Is this supposed to be how everything goes now? All Independent houses just sell out to a large corporation that could use them, or discard them, or manipulate them for as much merchandising appeal as they can?
Hey… if I were offered a gagillian dollars from Disney, Warner or Viacom to sell my company, would I do it?
I might… but I’m not already worth a couple billion dollars already. If I were… I certainly wouldn’t. I’d be happy to keep independent of all that, and probably write to my successor that I wouldn’t allow it for the future.
We NEED independent movie houses, as writers, producers, directors, and movie watchers. We NEED strong independence from the mainstream to keep THEM innovating, to keep the entire industry strong.
Like banks getting sucked up, we just create a precarious position with too much power in the hands of too few.
>The only good thing Lucas himself actually did was Star Wars: A New Hope. (Which is really only a step away from being a Tarentino movie if you understand where most of it really comes from.)
Hee heee…. good point; but I don’t think it’s exactly fair. The original Star Wars was a departure from almost 30 years of sci-fi, and did present some failry novel ideas mixed in with it’s pulpish retread.
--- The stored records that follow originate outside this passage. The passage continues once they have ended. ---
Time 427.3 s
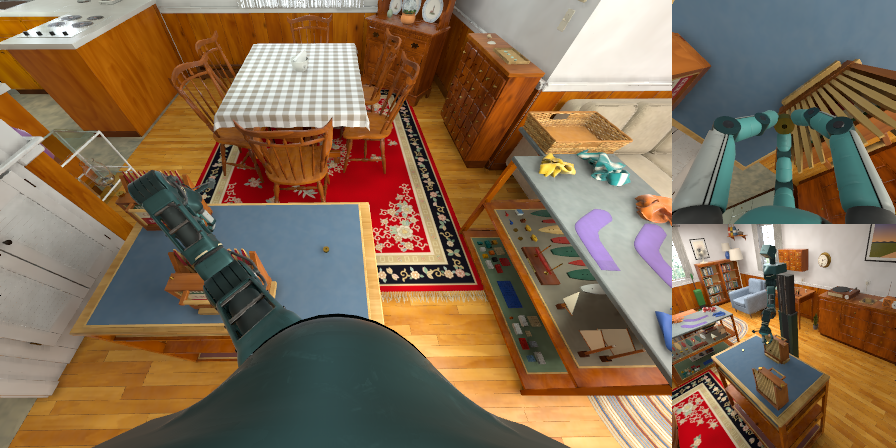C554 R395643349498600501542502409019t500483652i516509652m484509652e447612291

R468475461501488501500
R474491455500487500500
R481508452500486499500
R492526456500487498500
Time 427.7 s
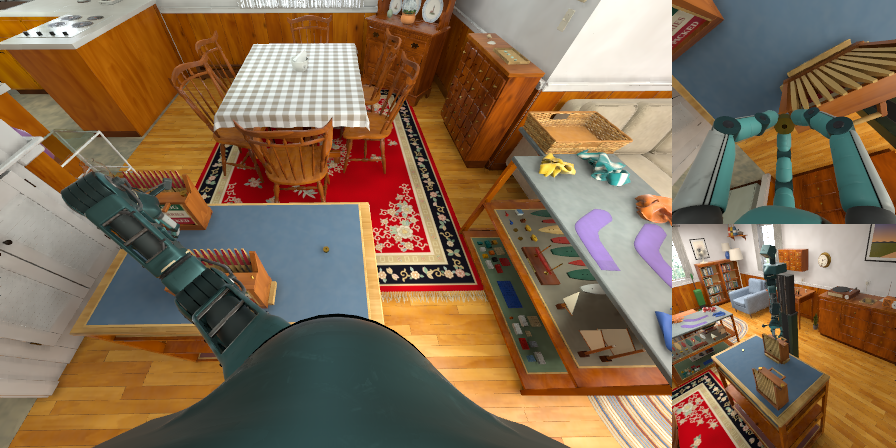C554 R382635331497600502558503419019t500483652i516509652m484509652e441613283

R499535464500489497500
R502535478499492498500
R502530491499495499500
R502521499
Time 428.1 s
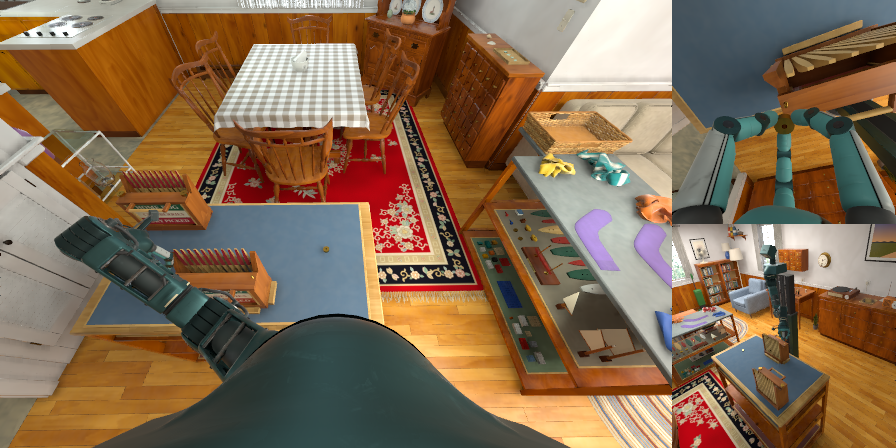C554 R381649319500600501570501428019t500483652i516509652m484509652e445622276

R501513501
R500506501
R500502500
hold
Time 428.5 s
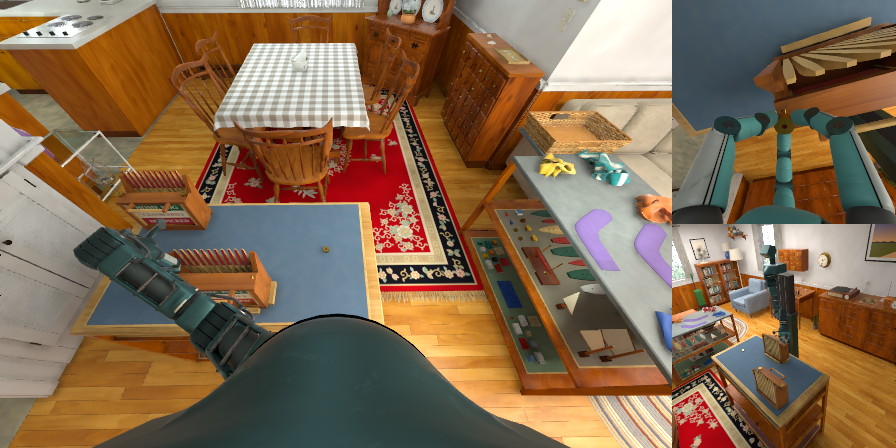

It also had a big effect on the technical side of things, both in how movies were made, and how they were marketed. (Although in both cases those are mixed blessings.) And without Star Wars we wouldn’t have got:
http://www.badmovies.org/movies/starcrash/
>The Empire Strikes back was almost 100% other people running Star Wars, and it’s the best of the bunch.
I’d argue best, but even the first one had a lot of external input. I think that’s Lucas’ big shortcoming: he’s a fantastic ideaman, but not so good with the actual execution.
>Lucas was behind Return of the Jedi, which is thoroughly mediocre.
True, but I think part of that is because it’s the end, and accordingly there’s a lot of stuff that HAS to happen in it; as opposed to the original in which the galaxy was new and wide open. Case in point: I don’t remember the rage against it (even the Ewoks) until a year or so after the film. I suspect that’s ‘cos it served it’s purpose, provided a nice wrapup, and yet wouldn’t quite die. We had Ewoks crammed into every hole for years afterwards….
>The Prequel Trilogy is only noteworthy because it spawned The Clone Wars tv series, which is overall pretty good.
This is another case of stuff having to happen, which takes away from the overall effect. Did we NEED to see Vader as a whiney emo teenager, or sickeningly precocious kid? There’s a sense of the galaxy being real small ‘cos everything is happening to a small group of people; which it HAS to for sake of all the info they need to get across so’s to initiate the original movies.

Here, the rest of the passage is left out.